Utilizing trenchless rehabilitation techniques that reduce the construction footprint can have a huge impact on social, environmental and capital costs. For example, the City of Winnipeg has saved considerably on gravity pipeline renovation, by shifting from “cut and fill” replacement to trenchless lining techniques.

A study conducted in 2008 compared the costs of the open-cut method to pipe-bursting, which is an online pipeline replacement technique. It concluded that trenchless pipe bursting is less expensive than the open-cut method by about $4.70 per foot per inch of diameter. According to a 2005 study, restoration of existing surfaces and utilities, which were removed or damaged during trench excavation, equates to approximately 70% of the budget on open-cut projects.

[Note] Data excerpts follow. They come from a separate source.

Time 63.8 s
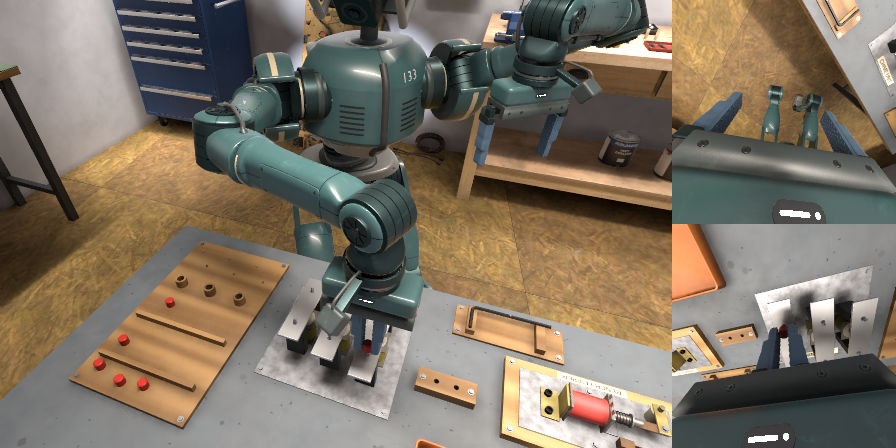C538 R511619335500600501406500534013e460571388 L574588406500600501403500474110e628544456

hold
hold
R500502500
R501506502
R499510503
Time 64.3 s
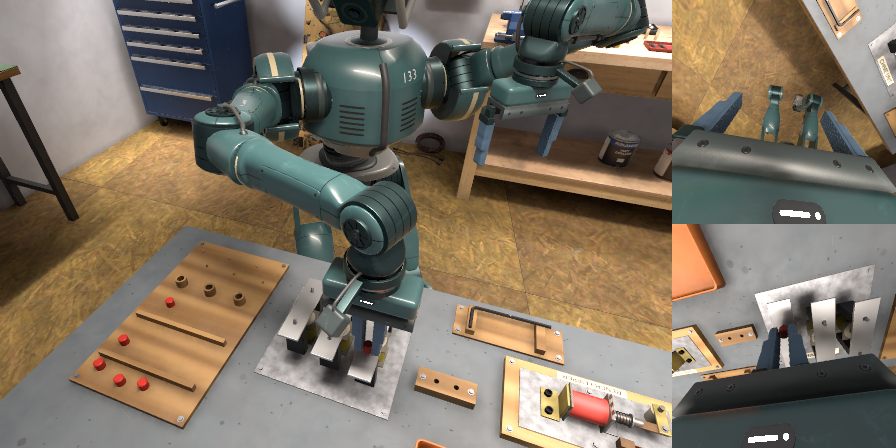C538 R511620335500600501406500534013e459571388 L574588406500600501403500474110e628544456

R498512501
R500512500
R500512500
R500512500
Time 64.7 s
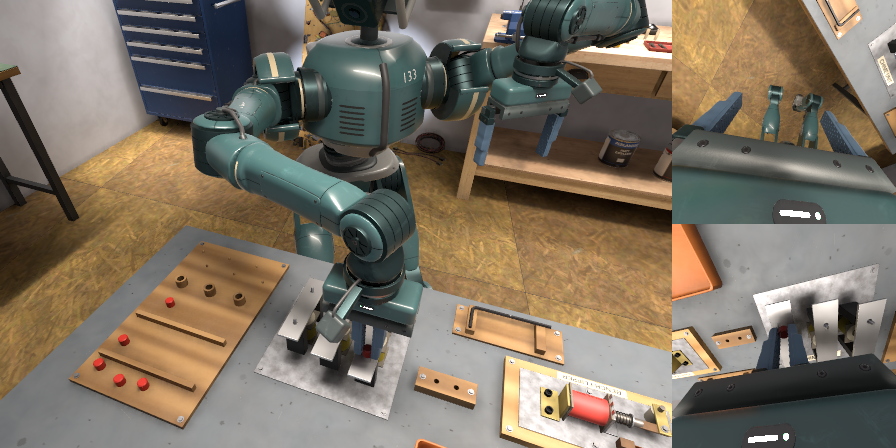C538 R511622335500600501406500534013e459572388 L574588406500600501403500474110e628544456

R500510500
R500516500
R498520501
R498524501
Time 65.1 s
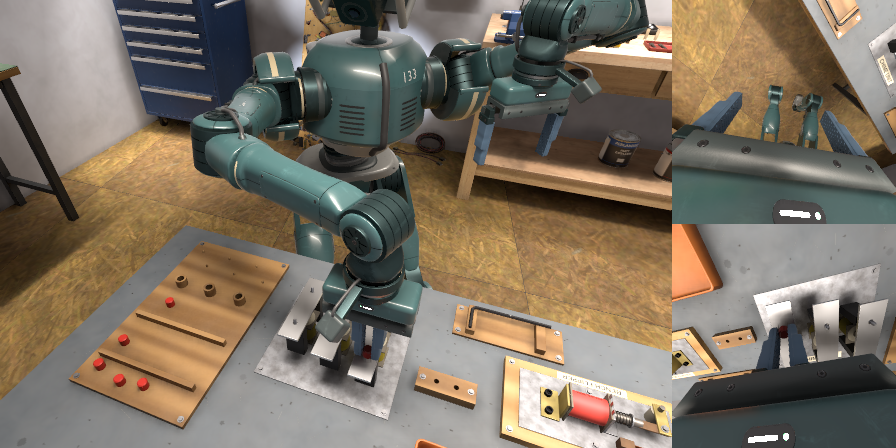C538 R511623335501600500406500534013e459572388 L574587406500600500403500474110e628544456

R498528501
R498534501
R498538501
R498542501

By going trenchless, there is the potential to save millions of dollars. When compared to other technologies, savings of $130 million were made by Winnipeg from 1997 to 2012 by using cured-in-place-pipe for 145 km of sewer rehabilitation. The City can save a further $390 million when it rehabilitates another 433 km of its sewer infrastructure.

Pipeline rehabilitation and replacement decisions should consider direct, social and environmental costs. According to the 2013 Municipal Infrastructure Survey, approximately 71% of the respondents considered trenchless technologies to be cost-effective and efficient methods for installation and rehabilitation of deep pipelines and pipelines crossing roads, railway tracks, rivers, and other inaccessible and environmentally sensitive areas.

“By using trenchless techniques, municipalities can stretch their limited capital budgets and can do more pipeline rehabilitation with less money,” says Jonathan Pearce, past chair of the Centre for Advancement of Trenchless Technologies.